Gin ließ sich auf dem Stuhl mir gegenüber nieder.
„Das mag nicht nur sein, es ist so. Greenie übertreibt maßlos. So wie sie Liam eben angeschrien hat, hat es bestimmt halb Berlin mitbekommen. Und das war nicht das erste Mal. Sie streiten fast jeden Abend seit ich hier bin."
Natürlich hatte ich das Geschrei ebenfalls gehört, was auch kein Wunder war. Greenies Stimme war so kraftvoll, dass sie einen Braunbären aus dem Winterschlaf hätte reißen können.
Gin schwieg eine Weile, dann fragte sie mit belegter Stimme:
„Was, wenn es meine Schuld ist, dass sie streiten?"
Ich sah sie stirnrunzelnd an.
„Warum sollten sie wegen dir streiten? Sie könnten sich genauso gut wegen Hannes oder Fynn anschreien."
Gin sah mich unentschlossen an.
„Weshalb müssten sie wegen den beiden streiten?"
„Warum wegen dir?"
Gin erwiderte daraufhin nichts, erhob sich und lief über die Dachterrasse zur gläsernen Tür.
„Gute Nacht, Malte", murmelte sie.
Ich wandte mich kopfschüttelnd ab und vernahm hinter mir die Geräusche von Gins Schuhen, die sich durch das an die Terrasse angrenzende Wohnzimmer entfernten. Ich legte den Kopf in den Nacken und betrachtete die Sterne am nachtschwarzen Himmel. Man sagte doch, dass man jedes Mal die gleichen Sterne beobachtete, egal wo man war. Das bedeutete, dass Linus jetzt vielleicht ebenfalls die Himmelskörper betrachtete, die ich sah.
Irgendwie gab mir das ein Gefühl von zu Hause. Ein Gefühl davon, dass Linus bei mir war, obwohl er sich wahrscheinlich meterweit weg in seinem Bett in Essen wälzte und zu seinen Schlaftabletten griff, die immer auf seinem Nachttisch standen, weil er seit Jahren unter Schlaflosigkeit litt, und sie mit einem Schluck Wasser herunterspülte. Eine. Zwei. Drei. Vier. Dann lehnte er sich zurück und schlief ein, träumte eine Ewigkeit und ich würde ihn irgendwann auffinden, wenn ich wieder zurückkommen würde. Schlafend.
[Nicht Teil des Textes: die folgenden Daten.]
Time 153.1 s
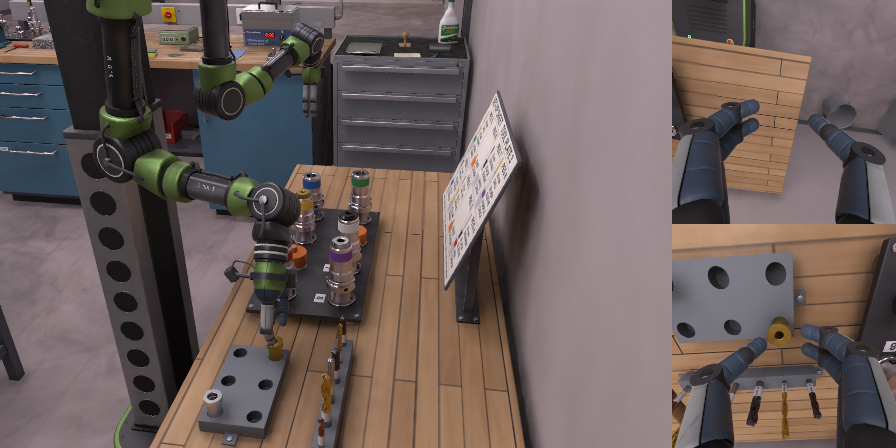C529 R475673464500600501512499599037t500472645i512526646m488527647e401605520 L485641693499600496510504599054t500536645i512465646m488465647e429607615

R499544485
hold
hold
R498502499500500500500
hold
Friedlich sterbend.
"Der Stress", murmelte ich vor mich hin.
Es musste der Grund sein. Die neuen Menschen und das fremde Haus. Meine Gefühlswelt spielte wohl verrückt. Und anscheinend nicht nur meine. Gin schien ebenfalls vollkommen am Ende zu sein. Ich kannte sie noch nicht besonders lange und ich war nicht wie der Psychologe in Büchern, der mehr oder weniger durch Köpfe und Wände blicken konnte, aber man sah ihr den Schlafmangel an.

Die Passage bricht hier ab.